Tuning the Rasterizer Stage
Rasterization is where the raw power of the graphics subsystem is shown. However, some clever planning can significantly enhance performance here as well. Keep in mind that we are talking about drawing pixels onscreen. In an ideal world, we would paint each pixel exactly once so zero overdraw would be achieved. Under these circumstances, and assuming the screen is SX pixels wide and SY pixels high, we would be painting exactly SX*SY pixels.
But this is seldom the case. We end up redrawing the same pixels over again, consuming fill rate and making the Z-buffer go mad in the process. To begin with, we need a diagnostic of the situation so we can understand how much overdraw there is in our rendering loop. Therefore, we need to compute a depth-complexity image (see Figure A.4), an image that graphically depicts how much overdraw there is.

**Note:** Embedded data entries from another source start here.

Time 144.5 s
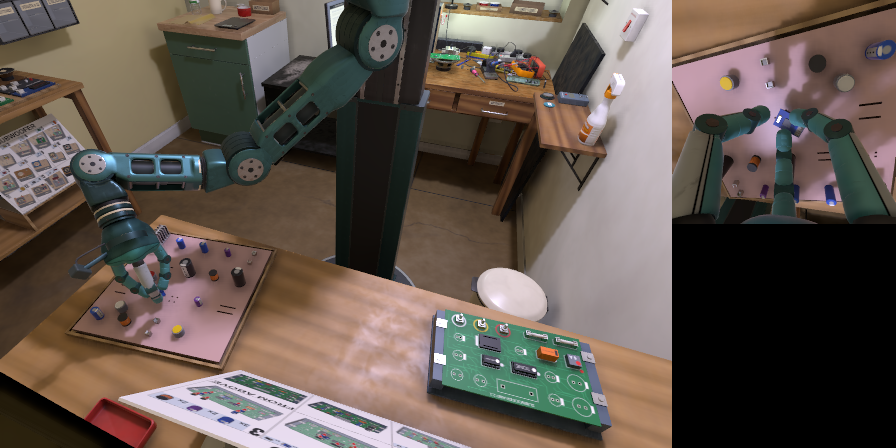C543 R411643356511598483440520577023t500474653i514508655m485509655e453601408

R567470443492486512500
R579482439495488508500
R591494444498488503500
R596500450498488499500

To compute such an image, all we have to do is activate an additive blending function, such as glBlend(GL_ONE,GL_ONE), and render all primitives with texturing disabled and colored in plain white. The result will be an image brighter in those areas where overdraw exists. As areas get darker, it means we are rendering with less overdraw. Now, take a look at the picture in Figure A.4 and try to understand what is causing overdraw. Can you rearrange your code in such a way that overdraw is reduced? Turning culling on, for example, eliminates roughly 50 percent of all incoming triangles due to their alignment and will surely reduce overdraw. But what else can be done? Do you need to add specific occlusion-detection code? Maybe your hardware supports occlusion queries, and you can get that up and running in very little time.

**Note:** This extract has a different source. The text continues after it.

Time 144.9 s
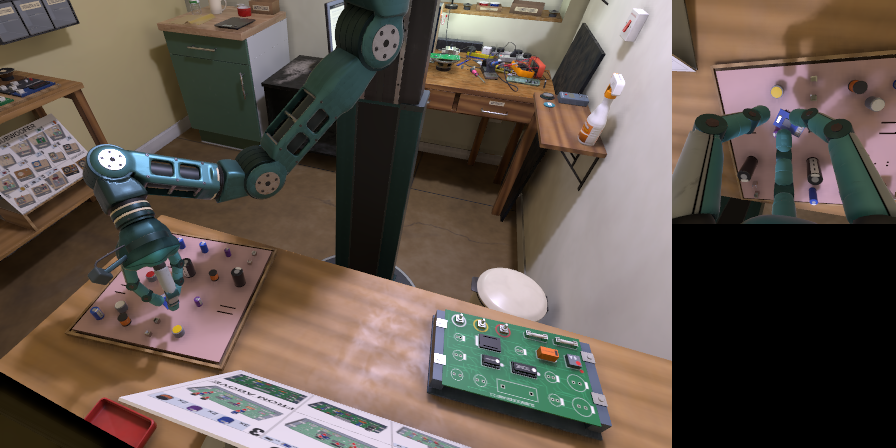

Another factor that has an impact on rasterization speed is primitive Z-ordering. The way Z-buffers work, it is more efficient to send primitives front-to-back than the other way around. The reason becomes obvious if you focus for a second on a specific pixel of the screen. If you paint back-to-front, each new primitive is accepted, needs to be textured and lit, and updates the Z-buffer position. This means lots of overdraw. Now, if you start with the closest primitive, you will discard all subsequent primitives early in the pipeline because their Z-value will not make it to the Z-buffer. This means part of the lighting and texturing will be saved, and performance will increase. Sometimes it is not easy to sort all scene triangles front-to-back exactly, or it is too costly. But it is not that hard to do it roughly, achieving a significant increase in the process. If you use a BSP you can traverse it so you are rendering front-to-back. Quadtrees and octrees can also be treated this way. Portal systems can also be rendered front-to-back if you use the recursion level as your sorting mechanism. For example, paint rooms as you propagate calls through them, and you will ensure front-to-back ordering. None of these three approaches will perform total ordering, but making sure most triangles come in the right order will increase performance significantly.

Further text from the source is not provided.